-----Original Message----- From: Pierre-Louis Bossart pierre-louis.bossart@linux.intel.com Sent: Monday, September 27, 2021 12:34 PM To: Ryan Lee RyanS.Lee@maximintegrated.com; Mark Brown broonie@kernel.org Cc: lgirdwood@gmail.com; perex@perex.cz; tiwai@suse.com; yung- chuan.liao@linux.intel.com; guennadi.liakhovetski@linux.intel.com; alsa- devel@alsa-project.org; linux-kernel@vger.kernel.org; sathya.prakash.m.r@intel.com; ryan.lee.maxim@gmail.com Subject: Re: [EXTERNAL] Re: [PATCH] ASoC: max98373: Mark cache dirty before entering sleep
EXTERNAL EMAIL
Instead of changing the suspend sequence, can we please try to modify the max98373_io_init() routine to unconditionally flag the cache as dirty, maybe this points to a problem with the management of the max98373->first_hw_init flag.
max98373_io_init() is not called because ' sdw_slave_status' remains ' SDW_SLAVE_ATTACHED' and 'max98373->hw_init' is already true. Removing 'if (max98373->hw_init || status != SDW_SLAVE_ATTACHED)' condition in max98373_update_status() function instead of adding regcache_mark_dirty() into max98373_suspend() can be an alternative way. I think it is all about where regcache_mark_dirty() is called from. The difference is that max98373_io_init() really do the software reset and do amp initialization again which could be an overhead.
that description is aligned with my analysis that there's something very wrong happening here, it's not just a simple miss in the regmap handling but a major conceptual bug or misunderstanding in the way reset is handled.
First, there's the spec: on a reset initiated by the host or if the device loses sync for ANY reason, its status cannot remain ATTACHED. There's got to be a 16-frame period at least where the device has to monitor the sync pattern and cannot drive anything on the bus.

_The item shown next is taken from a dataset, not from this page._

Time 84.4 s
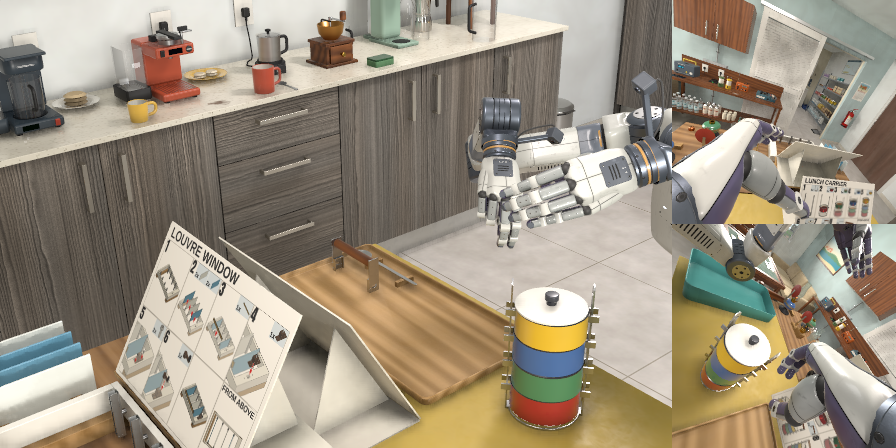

Then there's the hardware behavior on resume: on resume by default the Intel host will toggle the data pin for at least 4096 frames, which by spec means severe reset.
And last, there's the software init: we also force the status as UNATTACHED in drivers/soundwire/intel.c:
/* * make sure all Slaves are tagged as UNATTACHED and provide * reason for reinitialization */ sdw_clear_slave_status(bus,
SDW_UNATTACH_REQUEST_MASTER_RESET);
But we've also seen the opposite effect of an amplifier reporting attached but losing sync immediately after the end of enumeration and never coming back on the bus, see issue https://nam02.safelinks.protection.outlook.com/?url=https%3A%2F%2Fgith ub.com%2Fthesofproject%2Flinux%2Fissues%2F3063&data=04%7C01% 7Cryans.lee%40maximintegrated.com%7Cb9f84a1267ec4f50b7a008d981edc c46%7Cfbd909dfea694788a554f24b7854ad03%7C0%7C0%7C637683680607 026027%7CUnknown%7CTWFpbGZsb3d8eyJWIjoiMC4wLjAwMDAiLCJQIjoiV2 luMzIiLCJBTiI6Ik1haWwiLCJXVCI6Mn0%3D%7C1000&sdata=rARkwTSB3 DN%2BCYxGaehOhtCGEj1eLBl6Mk7QhynQSY8%3D&reserved=0
In other words, we need to check what really happens on resume and why the amplifier keeps reporting its status as ATTACHED despite the spec requirements and software init, or loses this status after enumeration....Something really does not add-up, again it's not just a regmap management issue.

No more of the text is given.